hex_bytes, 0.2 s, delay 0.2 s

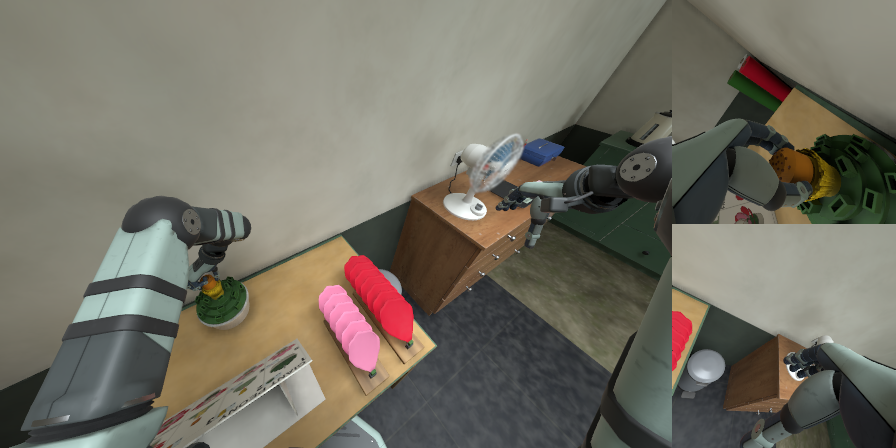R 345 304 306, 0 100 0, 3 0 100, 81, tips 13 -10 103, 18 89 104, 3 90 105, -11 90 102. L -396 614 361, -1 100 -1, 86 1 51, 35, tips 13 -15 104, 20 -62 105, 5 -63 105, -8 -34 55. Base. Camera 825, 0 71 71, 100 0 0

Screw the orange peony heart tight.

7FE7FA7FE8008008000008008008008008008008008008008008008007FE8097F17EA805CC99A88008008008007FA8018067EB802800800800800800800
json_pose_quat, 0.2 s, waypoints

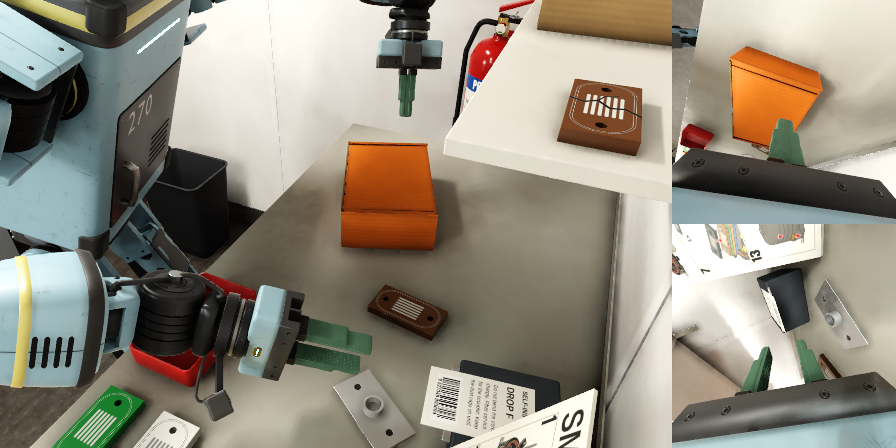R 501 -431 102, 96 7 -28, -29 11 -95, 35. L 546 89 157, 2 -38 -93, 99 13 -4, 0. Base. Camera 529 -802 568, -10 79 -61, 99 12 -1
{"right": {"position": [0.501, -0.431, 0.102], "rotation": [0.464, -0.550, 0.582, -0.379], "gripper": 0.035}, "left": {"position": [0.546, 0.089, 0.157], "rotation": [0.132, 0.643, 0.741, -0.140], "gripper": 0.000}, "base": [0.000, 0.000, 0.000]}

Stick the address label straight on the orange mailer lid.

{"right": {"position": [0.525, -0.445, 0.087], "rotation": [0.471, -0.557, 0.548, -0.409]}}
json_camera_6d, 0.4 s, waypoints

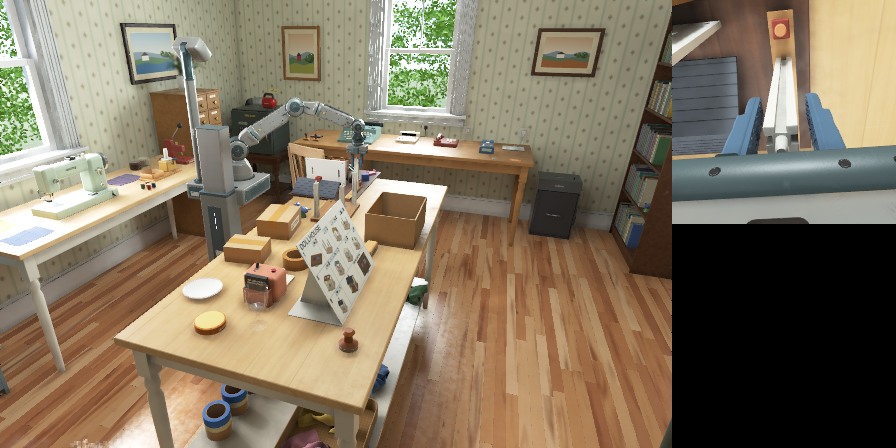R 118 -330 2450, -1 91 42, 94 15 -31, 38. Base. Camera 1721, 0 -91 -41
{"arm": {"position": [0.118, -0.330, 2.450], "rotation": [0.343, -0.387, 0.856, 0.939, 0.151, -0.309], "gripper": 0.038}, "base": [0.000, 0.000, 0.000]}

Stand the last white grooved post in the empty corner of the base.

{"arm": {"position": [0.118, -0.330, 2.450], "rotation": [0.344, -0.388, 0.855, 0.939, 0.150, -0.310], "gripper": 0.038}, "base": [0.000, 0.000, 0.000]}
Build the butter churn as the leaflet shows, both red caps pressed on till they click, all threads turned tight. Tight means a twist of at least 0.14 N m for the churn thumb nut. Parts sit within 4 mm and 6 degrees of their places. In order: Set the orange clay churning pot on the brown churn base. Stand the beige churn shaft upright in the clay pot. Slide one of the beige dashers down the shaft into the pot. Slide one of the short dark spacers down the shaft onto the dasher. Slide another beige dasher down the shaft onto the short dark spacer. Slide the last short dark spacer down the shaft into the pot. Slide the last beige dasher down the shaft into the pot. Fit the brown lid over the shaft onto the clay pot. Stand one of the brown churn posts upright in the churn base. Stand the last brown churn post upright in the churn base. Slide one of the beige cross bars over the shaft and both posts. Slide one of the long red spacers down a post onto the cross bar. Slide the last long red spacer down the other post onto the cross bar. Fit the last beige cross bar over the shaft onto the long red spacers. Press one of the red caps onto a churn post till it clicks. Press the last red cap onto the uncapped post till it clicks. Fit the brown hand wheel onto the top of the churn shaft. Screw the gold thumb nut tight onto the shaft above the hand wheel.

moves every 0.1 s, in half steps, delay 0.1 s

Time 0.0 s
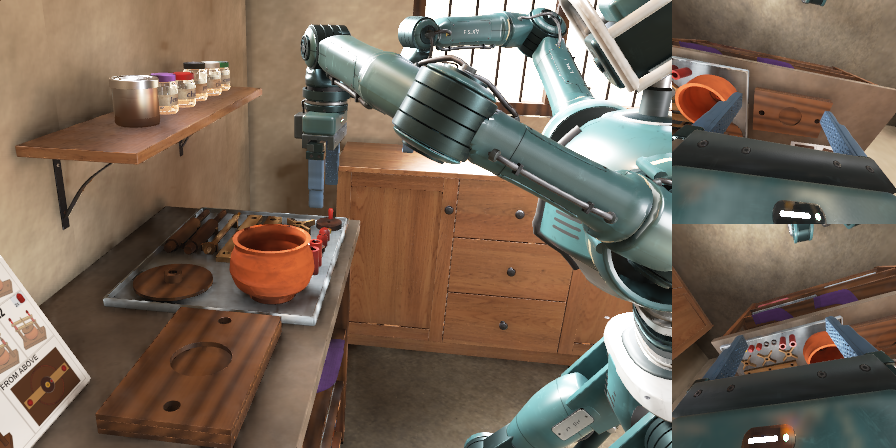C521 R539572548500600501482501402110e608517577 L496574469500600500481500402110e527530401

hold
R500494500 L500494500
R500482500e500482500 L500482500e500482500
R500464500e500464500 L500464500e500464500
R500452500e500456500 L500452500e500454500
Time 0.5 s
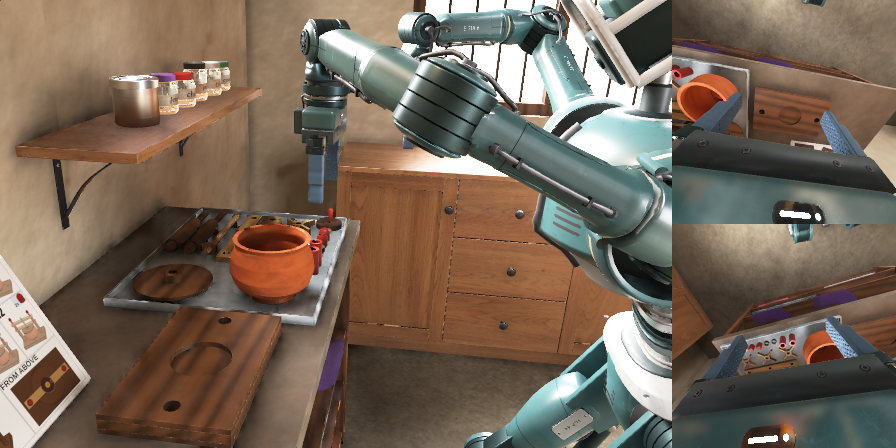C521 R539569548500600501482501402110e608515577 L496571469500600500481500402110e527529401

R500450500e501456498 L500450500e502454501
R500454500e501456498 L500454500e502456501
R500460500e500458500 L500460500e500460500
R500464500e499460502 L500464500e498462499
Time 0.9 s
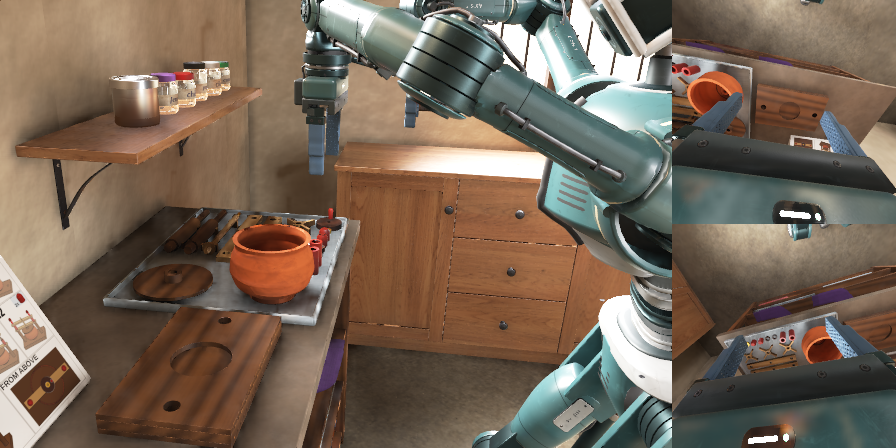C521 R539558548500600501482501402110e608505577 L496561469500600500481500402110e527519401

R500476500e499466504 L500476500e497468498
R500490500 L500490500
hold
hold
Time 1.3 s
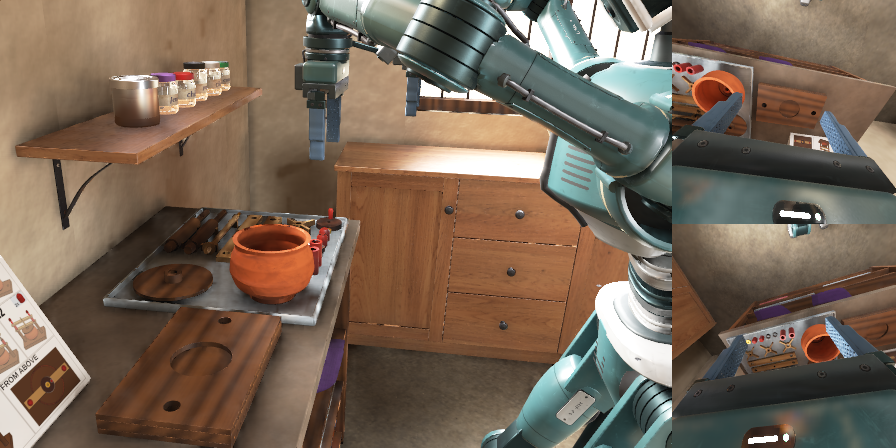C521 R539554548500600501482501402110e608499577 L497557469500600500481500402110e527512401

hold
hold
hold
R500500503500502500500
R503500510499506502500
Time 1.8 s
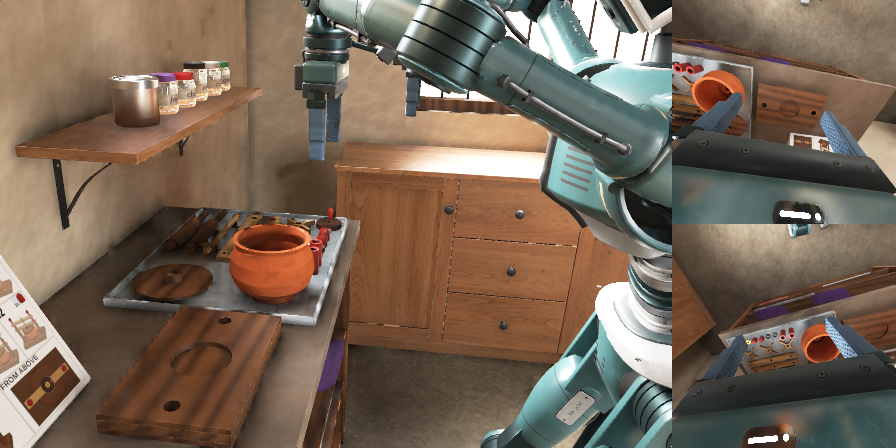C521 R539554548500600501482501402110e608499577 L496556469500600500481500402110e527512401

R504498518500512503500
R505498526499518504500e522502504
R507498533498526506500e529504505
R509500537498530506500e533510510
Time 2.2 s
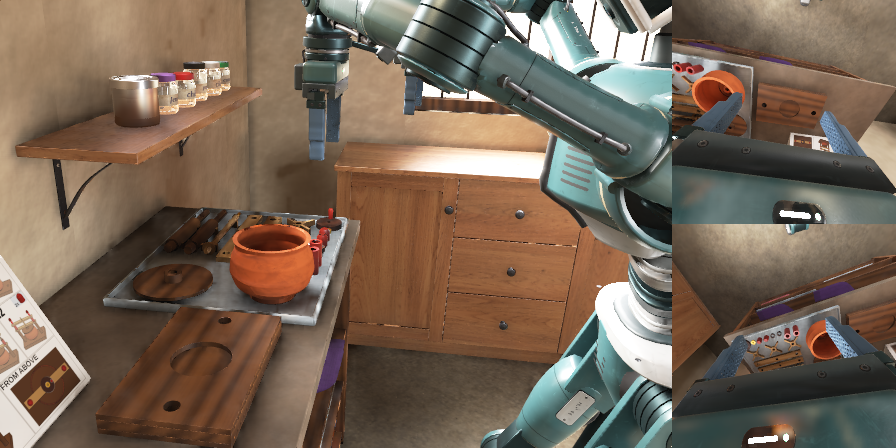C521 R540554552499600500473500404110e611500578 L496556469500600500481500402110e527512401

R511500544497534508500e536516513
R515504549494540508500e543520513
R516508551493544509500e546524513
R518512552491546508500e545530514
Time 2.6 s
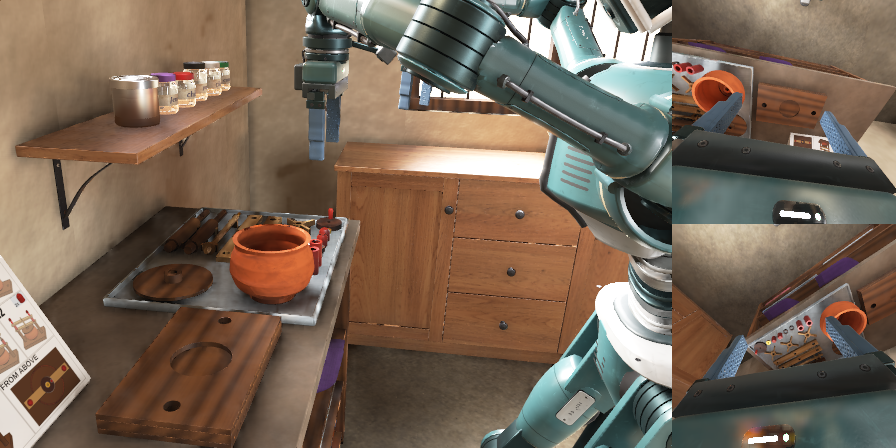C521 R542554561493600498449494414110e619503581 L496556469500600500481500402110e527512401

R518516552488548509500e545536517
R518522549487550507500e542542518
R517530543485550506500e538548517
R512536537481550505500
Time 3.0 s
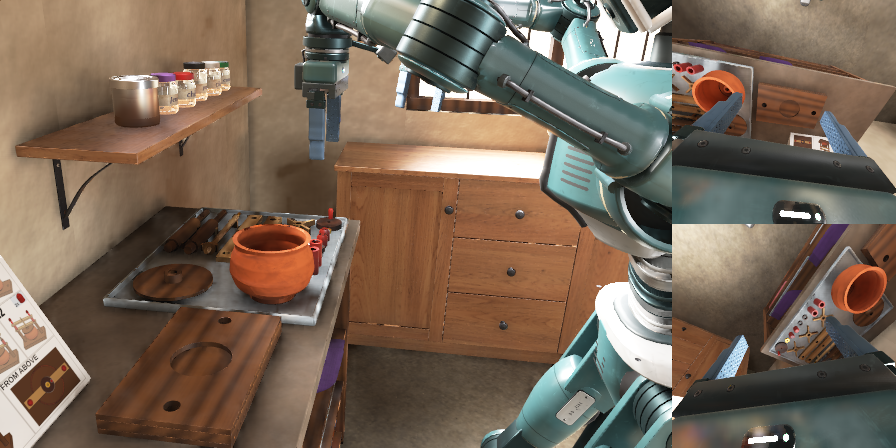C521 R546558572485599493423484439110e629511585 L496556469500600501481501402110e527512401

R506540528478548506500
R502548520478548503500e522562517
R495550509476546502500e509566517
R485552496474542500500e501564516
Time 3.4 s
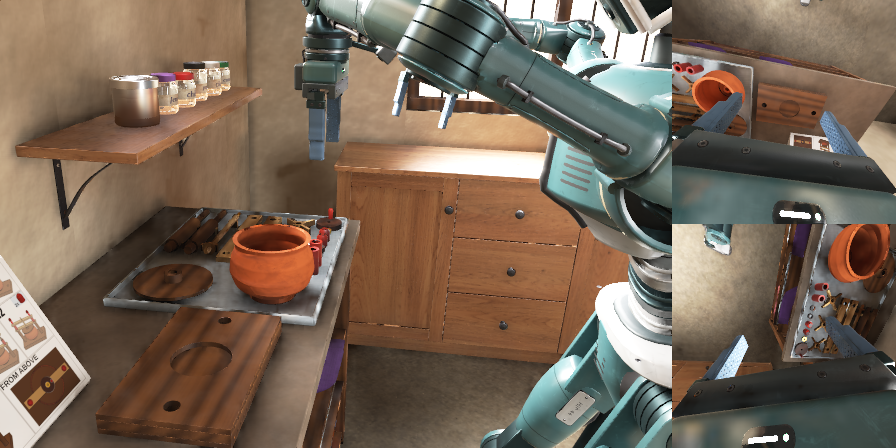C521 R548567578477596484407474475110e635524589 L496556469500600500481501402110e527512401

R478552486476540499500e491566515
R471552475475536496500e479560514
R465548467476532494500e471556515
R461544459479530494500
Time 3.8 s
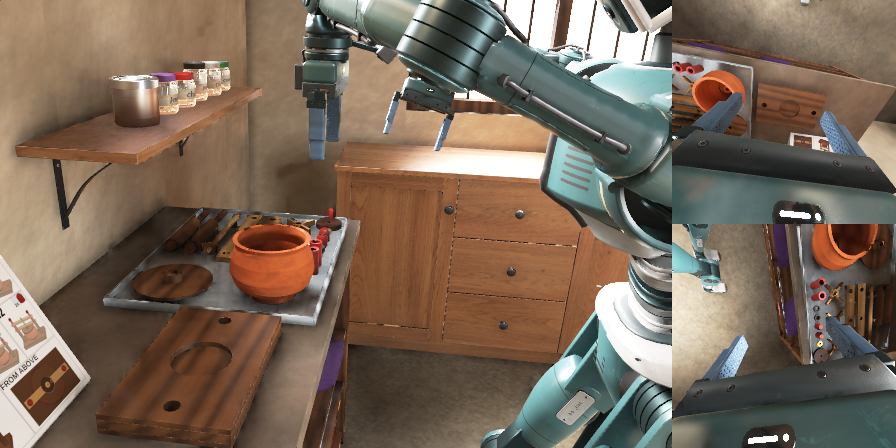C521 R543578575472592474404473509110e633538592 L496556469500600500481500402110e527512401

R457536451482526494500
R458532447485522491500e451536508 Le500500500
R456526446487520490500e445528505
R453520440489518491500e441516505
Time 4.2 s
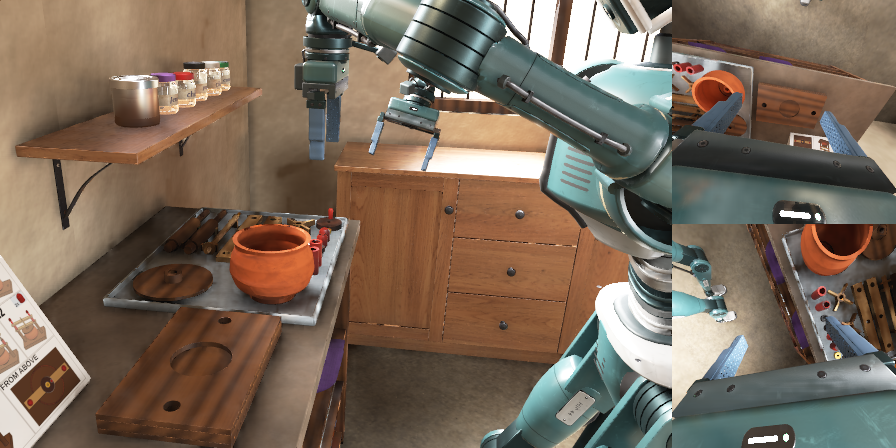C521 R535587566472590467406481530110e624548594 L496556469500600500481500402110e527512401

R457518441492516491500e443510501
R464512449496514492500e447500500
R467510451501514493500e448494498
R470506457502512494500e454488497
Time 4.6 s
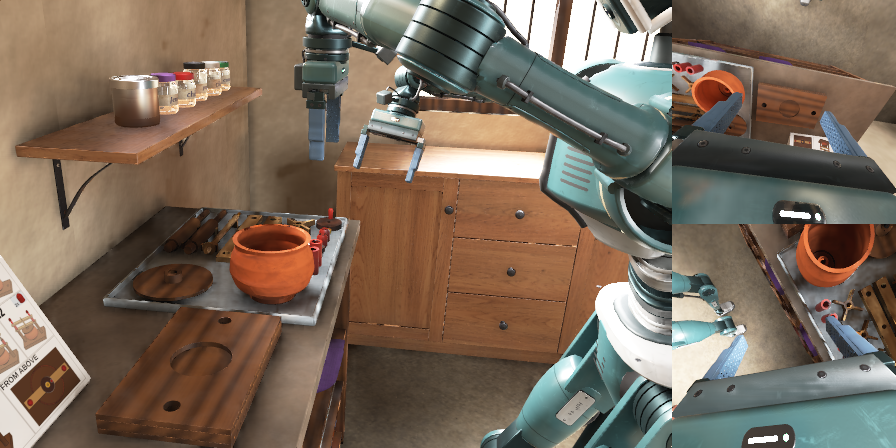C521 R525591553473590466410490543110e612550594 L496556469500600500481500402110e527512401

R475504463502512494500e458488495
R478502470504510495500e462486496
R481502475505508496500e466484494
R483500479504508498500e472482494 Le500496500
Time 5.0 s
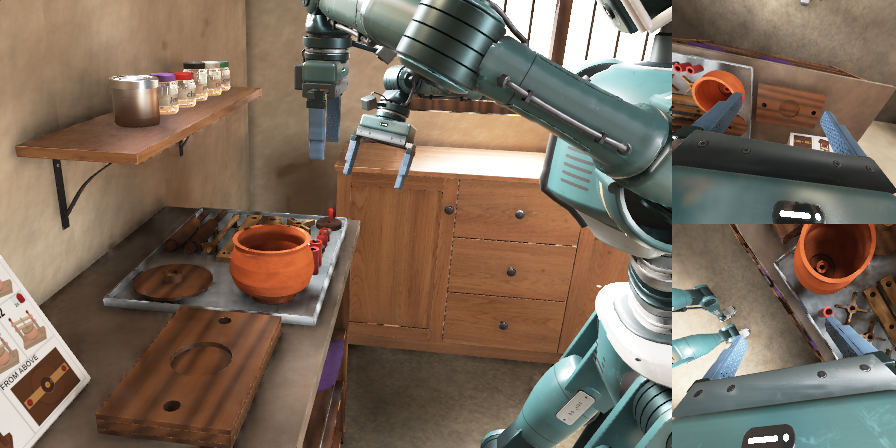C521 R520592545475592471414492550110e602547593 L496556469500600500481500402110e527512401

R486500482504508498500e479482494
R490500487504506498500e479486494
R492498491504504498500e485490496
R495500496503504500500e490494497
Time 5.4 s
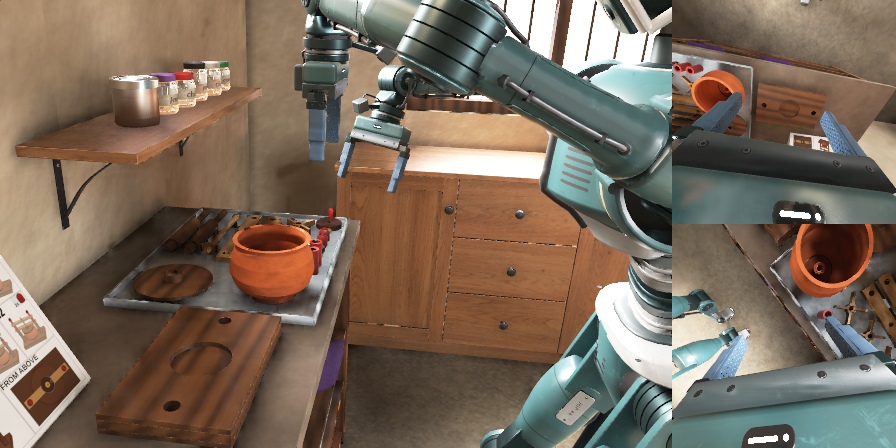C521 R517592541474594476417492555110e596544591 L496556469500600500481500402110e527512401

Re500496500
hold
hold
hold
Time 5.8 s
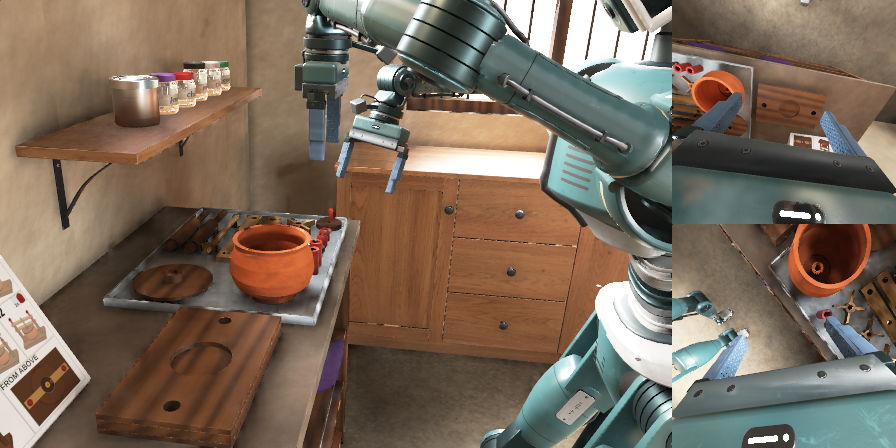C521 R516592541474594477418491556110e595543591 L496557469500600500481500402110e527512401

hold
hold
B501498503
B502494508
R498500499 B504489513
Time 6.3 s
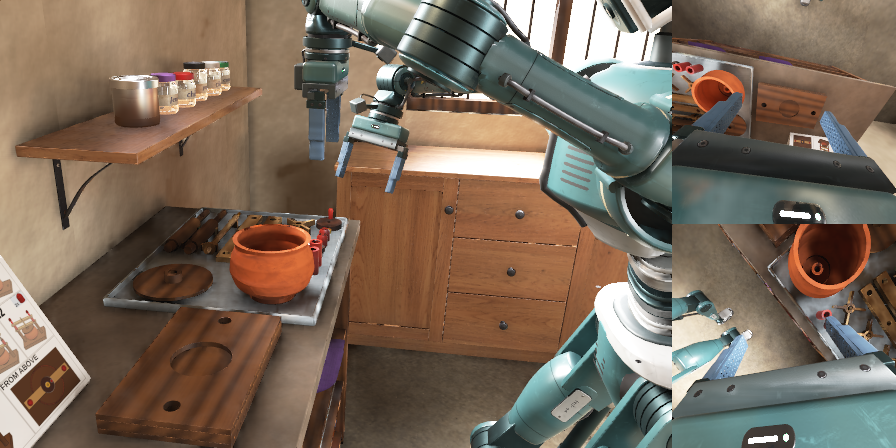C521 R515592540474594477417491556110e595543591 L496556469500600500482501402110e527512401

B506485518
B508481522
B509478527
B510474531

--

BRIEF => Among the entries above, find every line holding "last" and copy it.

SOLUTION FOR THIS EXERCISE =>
Stand the last white grooved post in the empty corner of the base.
Build the butter churn as the leaflet shows, both red caps pressed on till they click, all threads turned tight. Tight means a twist of at least 0.14 N m for the churn thumb nut. Parts sit within 4 mm and 6 degrees of their places. In order: Set the orange clay churning pot on the brown churn base. Stand the beige churn shaft upright in the clay pot. Slide one of the beige dashers down the shaft into the pot. Slide one of the short dark spacers down the shaft onto the dasher. Slide another beige dasher down the shaft onto the short dark spacer. Slide the last short dark spacer down the shaft into the pot. Slide the last beige dasher down the shaft into the pot. Fit the brown lid over the shaft onto the clay pot. Stand one of the brown churn posts upright in the churn base. Stand the last brown churn post upright in the churn base. Slide one of the beige cross bars over the shaft and both posts. Slide one of the long red spacers down a post onto the cross bar. Slide the last long red spacer down the other post onto the cross bar. Fit the last beige cross bar over the shaft onto the long red spacers. Press one of the red caps onto a churn post till it clicks. Press the last red cap onto the uncapped post till it clicks. Fit the brown hand wheel onto the top of the churn shaft. Screw the gold thumb nut tight onto the shaft above the hand wheel.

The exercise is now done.